I turned in his arms, studying his face in the dim light. "Why are you doing this? Really?"

"Because you're worth it." Simple. Certain. Shattering. "Because everyone deserves a chance to discover who they are outside their damage. Because—" He smiled, crooked and real. "Because I'm selfish enough to want to be the one who gets to watch you bloom."

"I might never be normal."

"Normal is overrated. I just want you whole." He traced my cheekbone. "However that looks."

I kissed him, pouring everything I couldn't say into the connection. Gratitude and terror and something that might have been the seed of love, planted in soil I was still learning to tend.

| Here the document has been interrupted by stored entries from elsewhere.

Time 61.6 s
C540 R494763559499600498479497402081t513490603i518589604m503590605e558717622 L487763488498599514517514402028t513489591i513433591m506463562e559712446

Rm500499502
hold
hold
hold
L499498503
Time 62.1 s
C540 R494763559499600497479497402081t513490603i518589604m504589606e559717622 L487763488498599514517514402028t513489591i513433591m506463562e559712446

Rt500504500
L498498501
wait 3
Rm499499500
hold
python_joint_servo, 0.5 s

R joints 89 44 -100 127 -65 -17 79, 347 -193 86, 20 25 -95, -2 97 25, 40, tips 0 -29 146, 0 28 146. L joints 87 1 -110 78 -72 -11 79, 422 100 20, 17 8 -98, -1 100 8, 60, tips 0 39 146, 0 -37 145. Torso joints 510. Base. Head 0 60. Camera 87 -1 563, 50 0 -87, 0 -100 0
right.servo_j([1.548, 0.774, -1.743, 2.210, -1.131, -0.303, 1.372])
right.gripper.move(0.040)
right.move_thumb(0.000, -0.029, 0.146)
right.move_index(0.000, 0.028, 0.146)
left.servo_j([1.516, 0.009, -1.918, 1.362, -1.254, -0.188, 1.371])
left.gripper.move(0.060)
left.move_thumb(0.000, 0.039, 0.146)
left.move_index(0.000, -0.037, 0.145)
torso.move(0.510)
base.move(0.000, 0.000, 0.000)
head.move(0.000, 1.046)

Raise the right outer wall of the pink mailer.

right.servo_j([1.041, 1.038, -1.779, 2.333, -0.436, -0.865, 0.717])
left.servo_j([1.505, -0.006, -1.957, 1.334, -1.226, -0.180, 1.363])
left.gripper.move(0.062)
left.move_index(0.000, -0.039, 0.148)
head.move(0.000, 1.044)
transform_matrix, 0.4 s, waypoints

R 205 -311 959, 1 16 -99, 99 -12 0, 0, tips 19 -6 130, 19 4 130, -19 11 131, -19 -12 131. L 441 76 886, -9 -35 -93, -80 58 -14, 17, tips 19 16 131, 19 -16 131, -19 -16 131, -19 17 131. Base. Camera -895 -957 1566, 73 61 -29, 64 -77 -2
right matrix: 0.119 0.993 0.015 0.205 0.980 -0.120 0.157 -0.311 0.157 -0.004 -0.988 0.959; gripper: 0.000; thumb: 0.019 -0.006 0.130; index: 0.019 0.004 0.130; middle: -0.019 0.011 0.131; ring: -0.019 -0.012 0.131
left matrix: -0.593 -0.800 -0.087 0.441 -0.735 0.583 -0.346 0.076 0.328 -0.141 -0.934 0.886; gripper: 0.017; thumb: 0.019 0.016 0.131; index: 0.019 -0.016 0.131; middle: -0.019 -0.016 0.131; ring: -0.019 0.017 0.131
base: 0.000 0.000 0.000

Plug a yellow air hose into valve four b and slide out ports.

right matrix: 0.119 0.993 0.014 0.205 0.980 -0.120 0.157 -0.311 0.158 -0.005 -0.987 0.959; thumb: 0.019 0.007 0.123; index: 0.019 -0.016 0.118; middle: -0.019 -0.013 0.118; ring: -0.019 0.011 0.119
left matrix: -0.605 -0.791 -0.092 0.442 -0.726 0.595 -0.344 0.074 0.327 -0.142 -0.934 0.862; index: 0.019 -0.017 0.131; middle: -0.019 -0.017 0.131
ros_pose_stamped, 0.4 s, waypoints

When we broke apart, I said, "Moscow."

"What?"

"If we're going hunting, we need information. Real intel, not Dmitri's scraps." I met his eyes.

"You sure you're ready for that?"

"No. But I'm tired of running from ghosts." I settled against his chest, listening to his heartbeat. "Time to face them. All of them."

"Together?"

"Together."

The word felt like a vow. Like choosing a future neither of us could predict but both of us wanted to survive. Outside, the city pulsed with neon life, unaware that two broken people were learning to build something whole.

I'd signed my autonomy away at twenty-three, desperate for quiet in the chaos. At twenty-four, I was choosing to reclaim it, one terrifying free decision at a time.